The TL continued to perform actively in public concerts and on CBC Radio programs like The Play of the Week, Light Up and Listen. and Serenade for Strings up until the mid-1960s when it disbanded. The group re-united briefly in the autumn of 1971 for CBC broadcasts honoring Daunais and his work. In 1984, the album Le Trio lyrique chante Lionel Daunais was released; containing music from the ensemble's many radio broadcasts. All of the arrangements performed during the TL's performance history were by McIver.

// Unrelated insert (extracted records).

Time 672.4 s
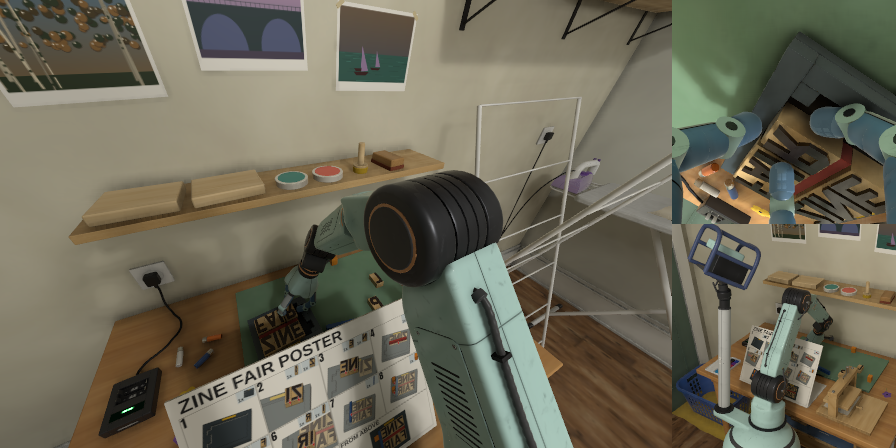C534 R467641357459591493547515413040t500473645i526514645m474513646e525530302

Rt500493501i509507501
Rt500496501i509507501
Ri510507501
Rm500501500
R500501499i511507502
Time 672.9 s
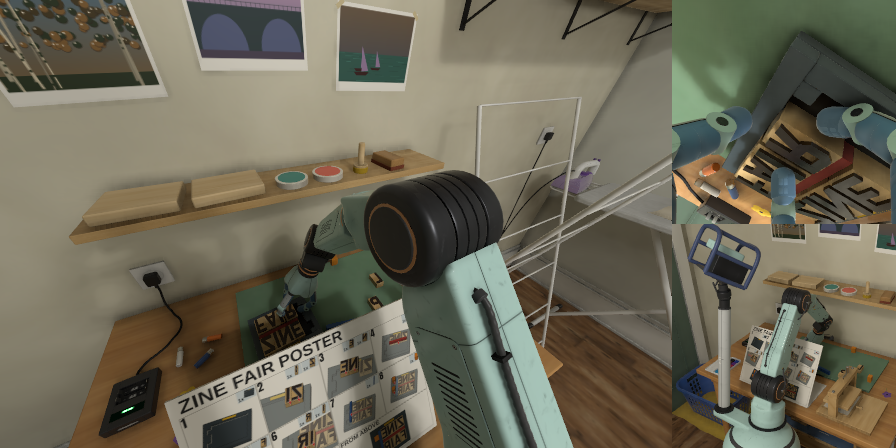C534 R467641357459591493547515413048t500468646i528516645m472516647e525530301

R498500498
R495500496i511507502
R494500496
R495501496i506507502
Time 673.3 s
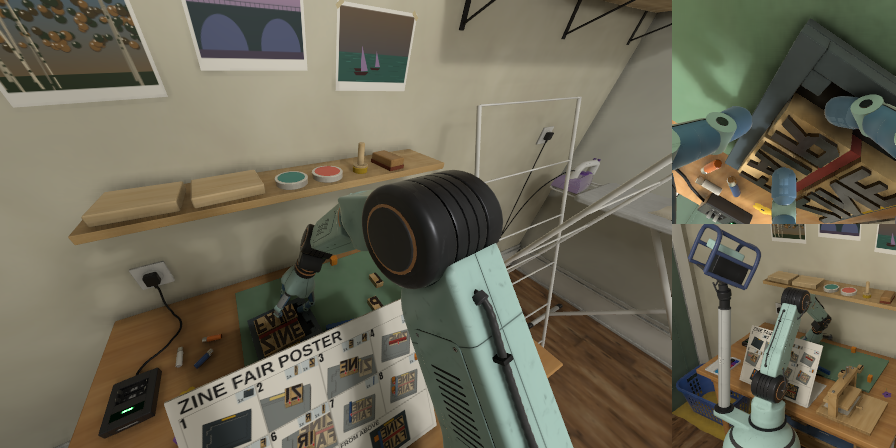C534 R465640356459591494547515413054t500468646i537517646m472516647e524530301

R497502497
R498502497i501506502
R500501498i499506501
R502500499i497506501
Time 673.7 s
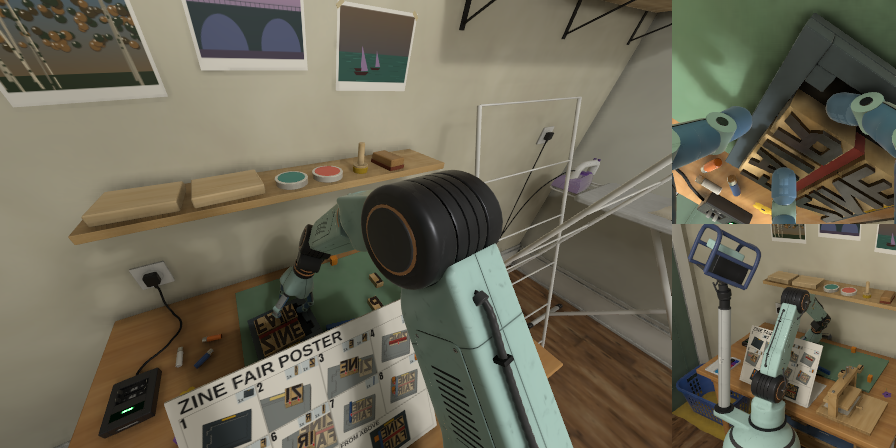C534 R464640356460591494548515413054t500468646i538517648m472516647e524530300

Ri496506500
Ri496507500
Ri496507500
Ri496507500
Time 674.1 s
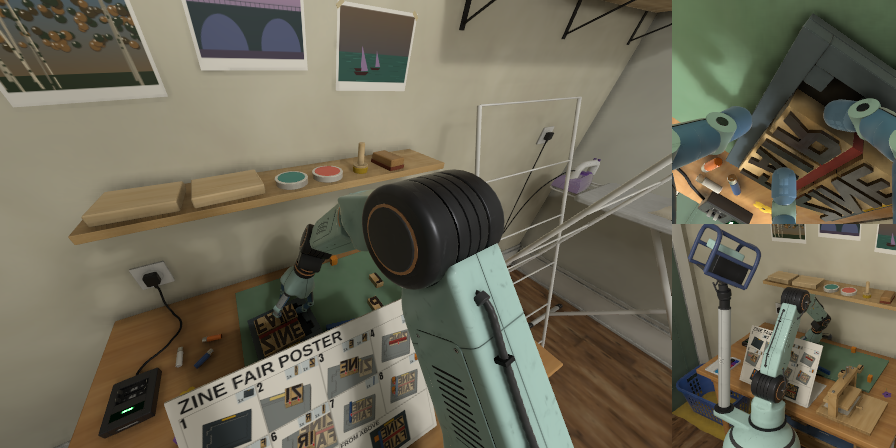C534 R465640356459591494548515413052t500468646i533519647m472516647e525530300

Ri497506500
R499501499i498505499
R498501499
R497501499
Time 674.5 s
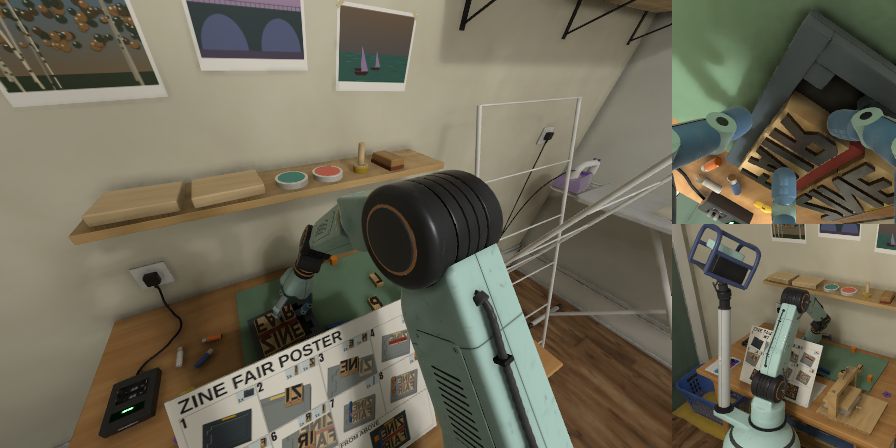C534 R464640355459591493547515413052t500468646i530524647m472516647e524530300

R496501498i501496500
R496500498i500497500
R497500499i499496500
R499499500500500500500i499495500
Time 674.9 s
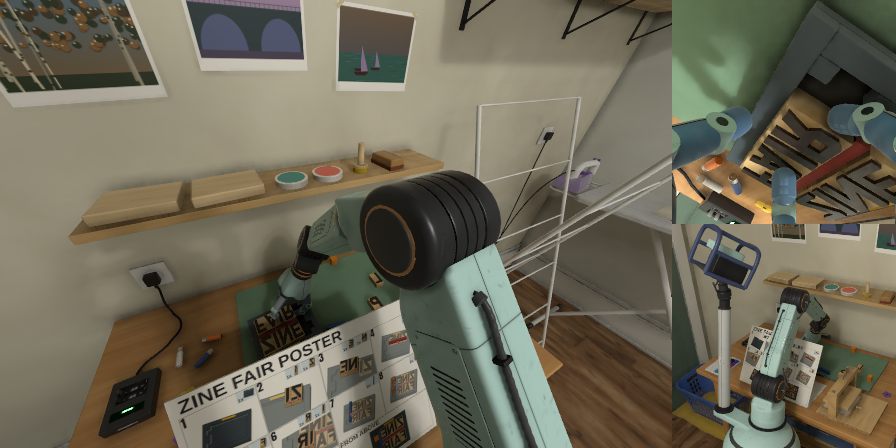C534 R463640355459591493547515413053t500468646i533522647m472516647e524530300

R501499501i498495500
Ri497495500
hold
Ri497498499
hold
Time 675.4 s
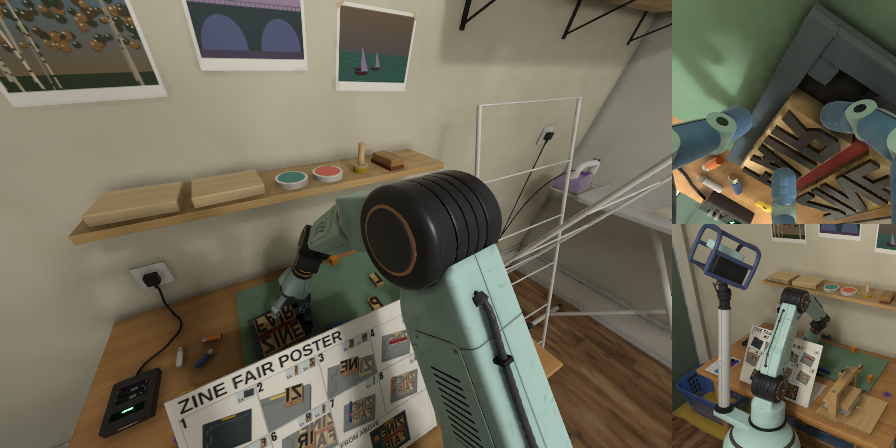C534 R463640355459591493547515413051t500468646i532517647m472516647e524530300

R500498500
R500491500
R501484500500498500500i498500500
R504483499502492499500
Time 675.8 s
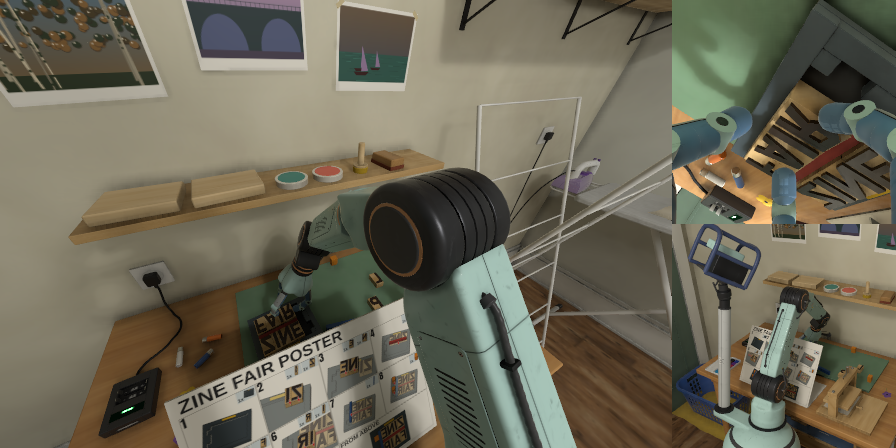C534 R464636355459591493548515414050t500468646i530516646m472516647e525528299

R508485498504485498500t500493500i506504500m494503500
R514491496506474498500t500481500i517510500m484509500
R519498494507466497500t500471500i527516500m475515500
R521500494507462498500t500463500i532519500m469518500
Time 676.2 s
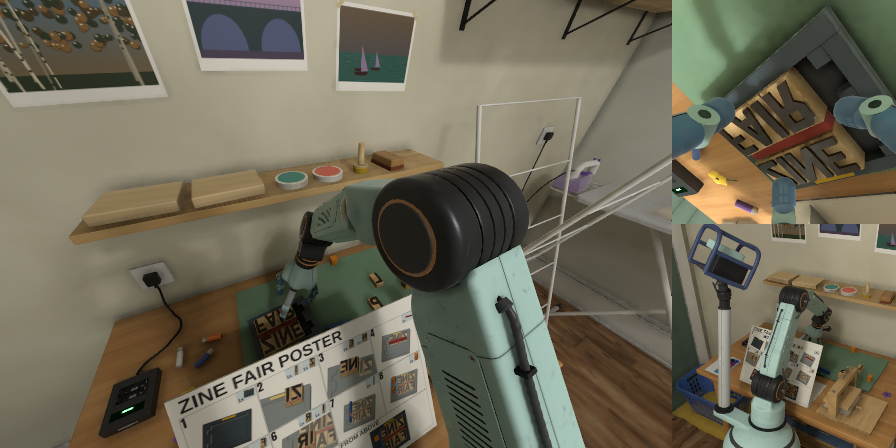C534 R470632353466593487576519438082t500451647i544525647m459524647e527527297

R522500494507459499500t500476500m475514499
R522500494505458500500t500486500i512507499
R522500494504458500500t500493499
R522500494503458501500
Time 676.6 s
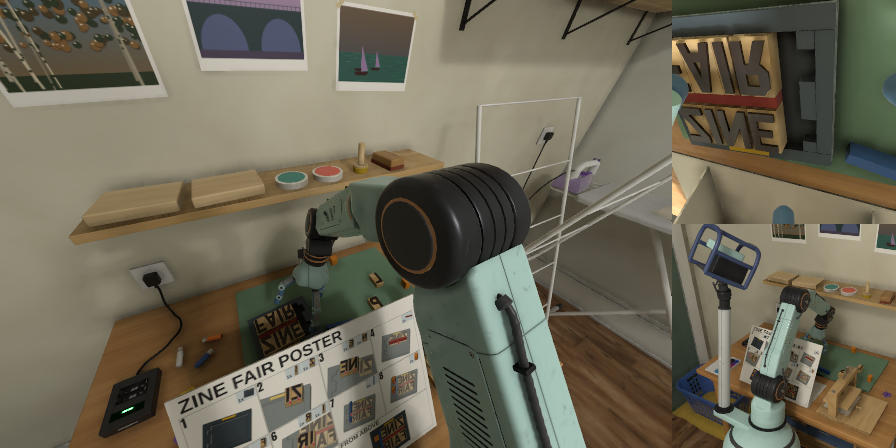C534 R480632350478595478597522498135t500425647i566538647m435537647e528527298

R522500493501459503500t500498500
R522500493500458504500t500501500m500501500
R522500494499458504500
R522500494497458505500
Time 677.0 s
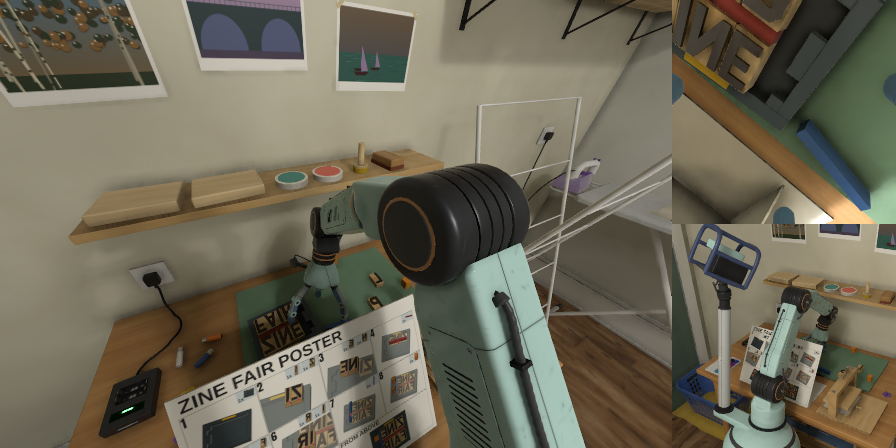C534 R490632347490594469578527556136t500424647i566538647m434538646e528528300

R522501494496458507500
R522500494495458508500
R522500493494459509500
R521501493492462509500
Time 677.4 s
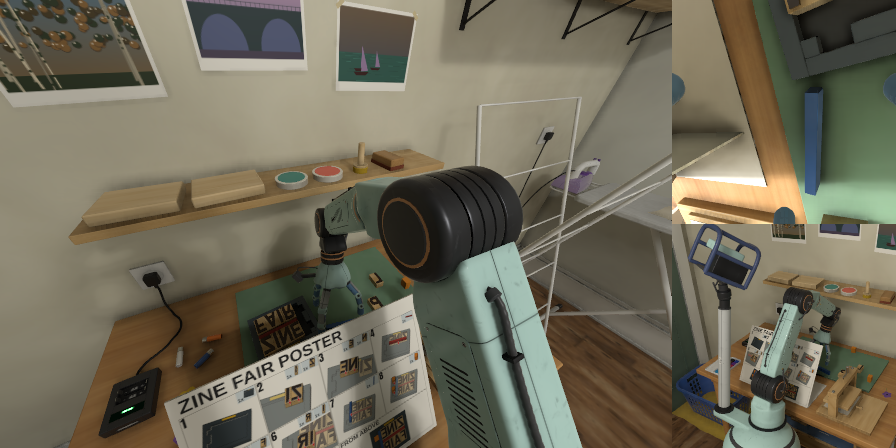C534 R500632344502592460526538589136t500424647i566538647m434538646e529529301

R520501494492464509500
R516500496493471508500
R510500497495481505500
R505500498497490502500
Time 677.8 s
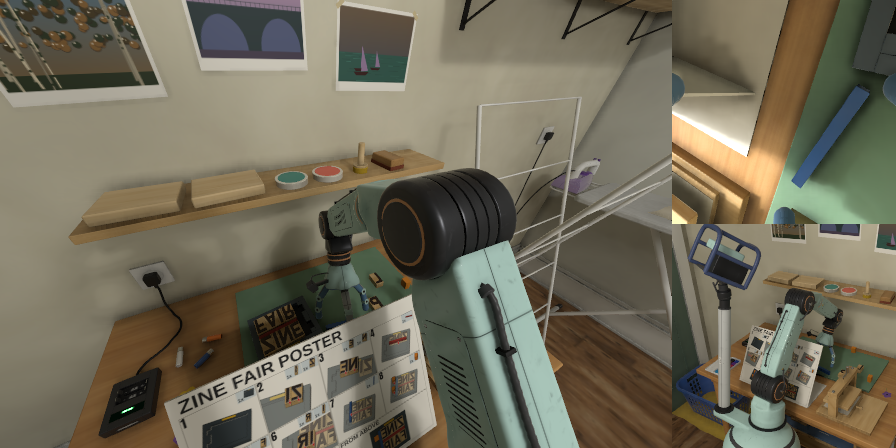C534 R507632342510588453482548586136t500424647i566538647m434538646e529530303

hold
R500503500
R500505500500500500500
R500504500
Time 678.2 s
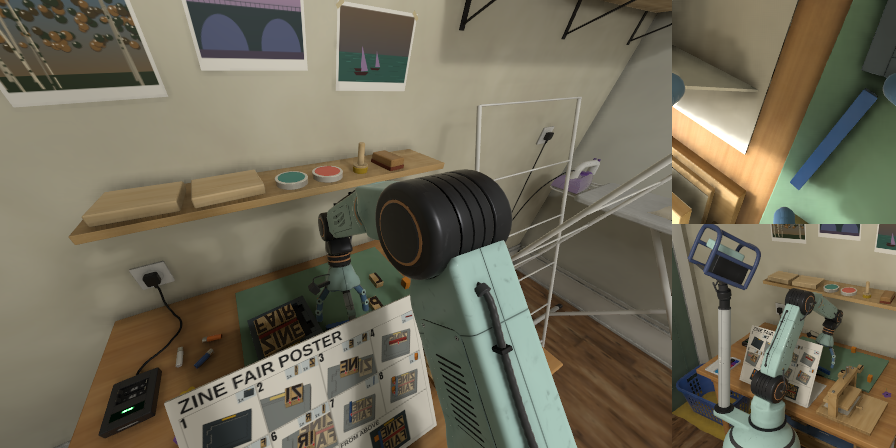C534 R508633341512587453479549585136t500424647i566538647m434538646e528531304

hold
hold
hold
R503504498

==Composer, arranger, and conductor==
During the 1930s, McIVer began composing background music for many of the Canadian Broadcasting Corporation's radio dramas. During World War II he wrote and conducted music for the shows sponsored by the Canada Savings Bond and other radio broadcasts in Montreal. He also served as a conductor for entertainments given at army bases throughout Canada by Jack Benny.

During the 1950s and 1960s, McIVer worked actively as a music director of variety programs for both CBC Television and CBC Radio. He notably directed the music for the 5 September 1952 opening telecast of CBC (Montreal) TV. Among the programs he directed were Silhouettes, Paillettes, Northern Electric Concert, Le Trio lyrique, and Sunday Night Shows. He also composed the film score for the feature picture Le Rossignol et les cloches and wrote a number of orchestral works.

Having never retired, McIver died in Montreal in 1969 at the age of 65.